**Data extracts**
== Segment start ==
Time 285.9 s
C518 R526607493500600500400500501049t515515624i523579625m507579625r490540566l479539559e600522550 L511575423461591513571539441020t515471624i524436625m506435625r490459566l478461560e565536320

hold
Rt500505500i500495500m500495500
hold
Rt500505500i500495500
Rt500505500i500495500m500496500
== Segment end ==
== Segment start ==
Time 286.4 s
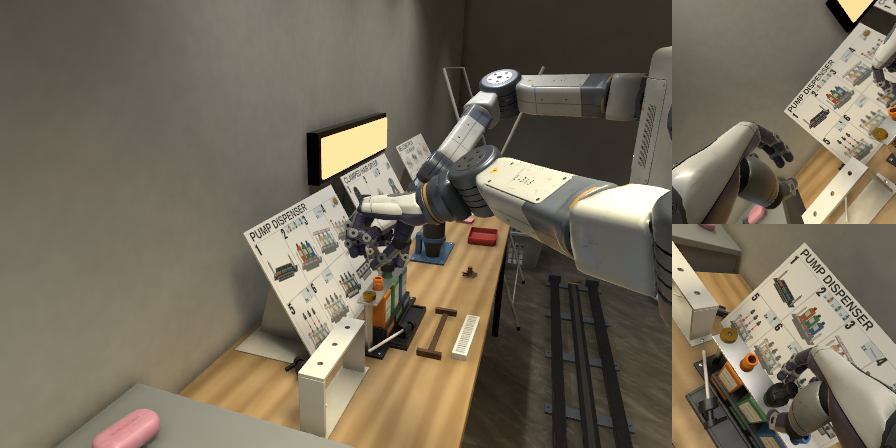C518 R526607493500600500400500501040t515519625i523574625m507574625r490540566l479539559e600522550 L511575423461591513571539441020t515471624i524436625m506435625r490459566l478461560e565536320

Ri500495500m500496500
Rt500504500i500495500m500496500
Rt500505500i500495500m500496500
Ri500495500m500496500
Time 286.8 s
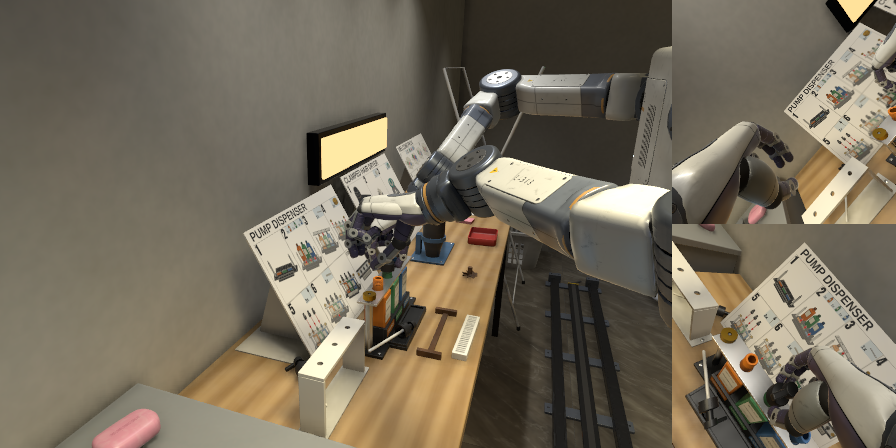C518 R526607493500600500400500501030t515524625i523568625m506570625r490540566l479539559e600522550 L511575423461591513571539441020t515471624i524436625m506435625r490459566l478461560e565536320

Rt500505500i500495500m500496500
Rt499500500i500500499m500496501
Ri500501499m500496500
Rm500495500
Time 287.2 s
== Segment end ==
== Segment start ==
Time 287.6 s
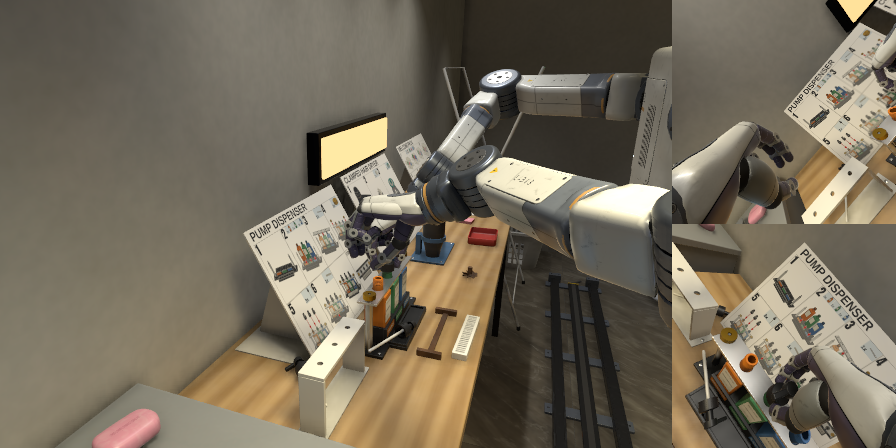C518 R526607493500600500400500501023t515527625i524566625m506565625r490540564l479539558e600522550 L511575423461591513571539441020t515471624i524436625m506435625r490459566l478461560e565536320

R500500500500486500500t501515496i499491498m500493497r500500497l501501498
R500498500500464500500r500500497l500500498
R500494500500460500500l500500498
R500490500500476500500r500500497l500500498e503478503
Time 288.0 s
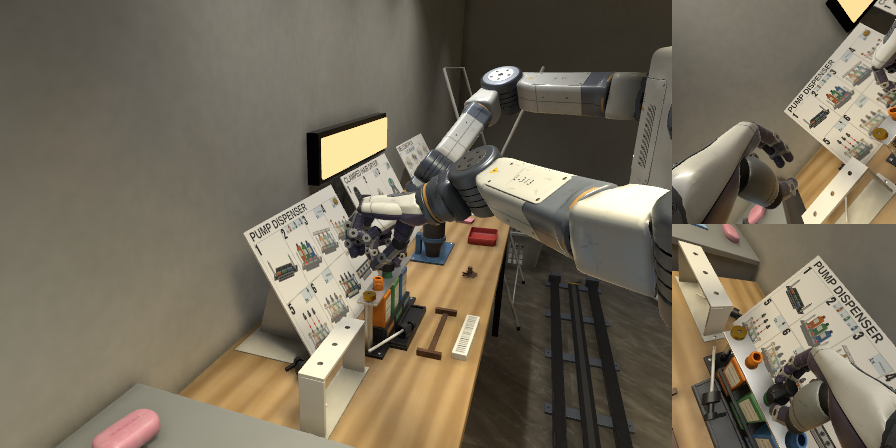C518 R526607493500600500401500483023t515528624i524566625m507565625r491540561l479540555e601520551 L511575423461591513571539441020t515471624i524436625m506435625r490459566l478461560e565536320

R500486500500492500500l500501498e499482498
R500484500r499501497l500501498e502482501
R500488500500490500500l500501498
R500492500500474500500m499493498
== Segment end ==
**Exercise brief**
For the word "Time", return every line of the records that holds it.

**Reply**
Time 285.9 s
Time 286.4 s
Time 286.8 s
Time 287.2 s
Time 287.6 s
Time 288.0 s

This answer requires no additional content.